Шумит, аж гудит, ломаясь в колене, пламя, пахнет березовыми дровами, как в бане, когда ее только начинают топить. Иван чувствует, как сохнут и наливаются теплом его щеки, и слушает гул голосов за столом — сегодня там что-то злится и часто срывается на крик Митя:
— Ты что думаешь, я слепой, не вижу… Короля — дамой… По голове сейчас этой дамой!
— Ну-ну, тише… ты б только по головам… Я пошутил.
Иван поднимает глаза на Веру.
— Так с чего начнем?
Вера как будто ничего не слышит — ни того, что только что прочел ей Иван, ни того, что делается за столом. Она смотрела в печку, на пламя, и сейчас встрепенулась, услышав голос Ивана, недоуменно смотрит на него.

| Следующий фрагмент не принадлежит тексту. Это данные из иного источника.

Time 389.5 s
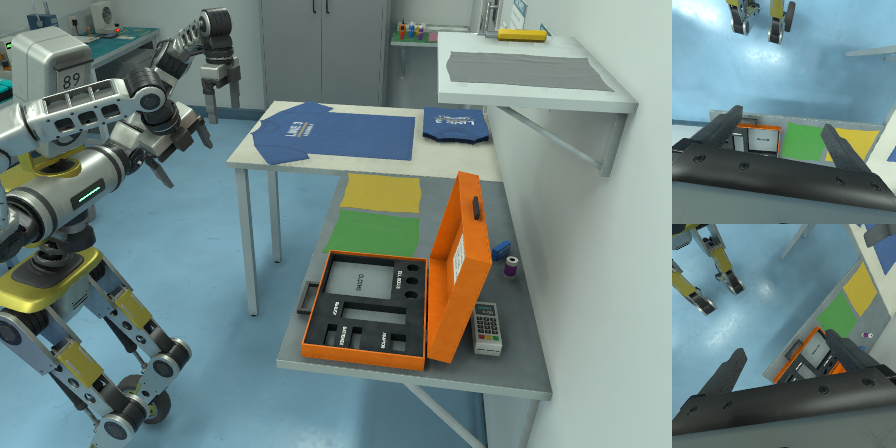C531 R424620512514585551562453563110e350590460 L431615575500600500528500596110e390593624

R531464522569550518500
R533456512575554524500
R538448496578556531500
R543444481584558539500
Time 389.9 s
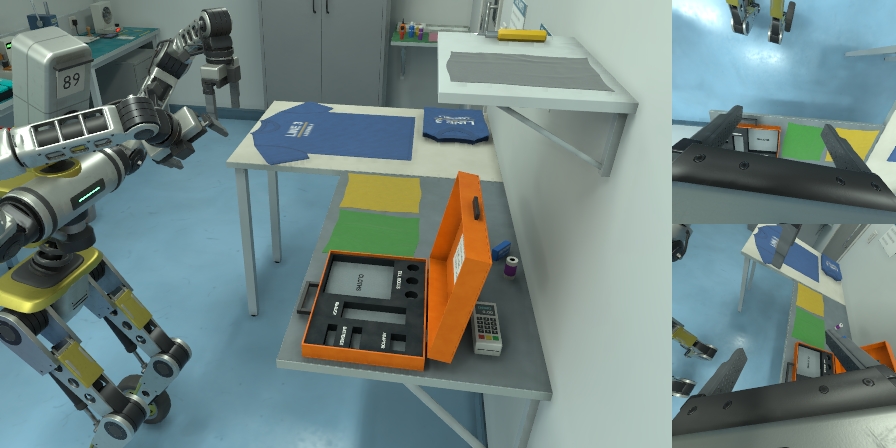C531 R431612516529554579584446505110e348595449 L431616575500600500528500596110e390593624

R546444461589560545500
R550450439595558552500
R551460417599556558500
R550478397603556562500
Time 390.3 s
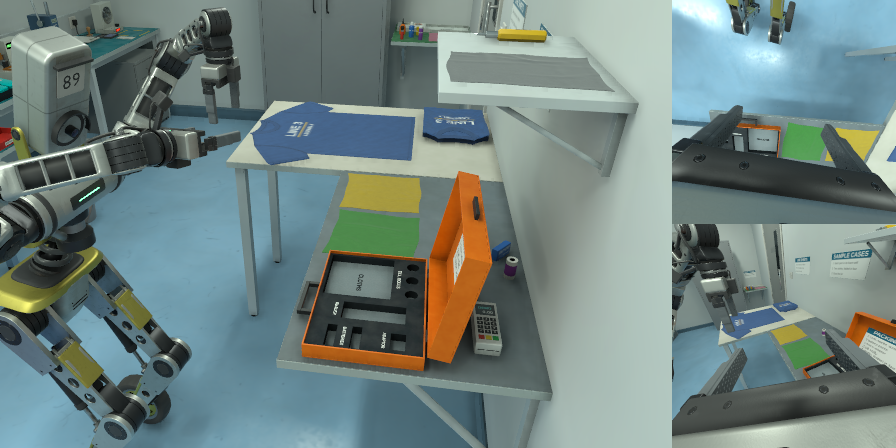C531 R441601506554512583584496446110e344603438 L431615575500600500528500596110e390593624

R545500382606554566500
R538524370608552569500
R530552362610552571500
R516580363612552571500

— Надо узнать, на каком расстоянии от города А и Б они встретятся и какое расстояние между городами.
— А что, если они совсем не встретятся? — На Ивана смотрят круглые, как пуговицы, красные глаза.
— Как это не встретятся?
— Ну как? Разве между городами только одна дорога? Может, один пойдет по одной, а второй по другой — и разойдутся…
— Да нет, ты не понимаешь… На земле нет таких городов А и Б. Это только в задачах пишется.
— Разве ж может быть так: пишут, что есть, а их нет? Так не бывает. И как же они встретятся, если таких городов нет?
— Встретятся… Должны — значит, встретятся, — Иван начинает злиться. — Так что мы узнаём первым вопросом?
— Первым вопросом? — Вера морщит лоб, от носа вверх по лбу бегут две ложбинки. — Первым вопросом… — Иванову злость как рукой снимает.
— Ну, слушай еще раз. Только внимательно. Вот два города — А и Б. — Иван берет карандаш и чертит на листе бумаги схему. — Из города А в город Б…
— Ну скоро вы разберетесь со своими городами? — Это уже от стола Четыресорок. — Плюнь ты на все, Иван, да иди сюда. Возьми чарку.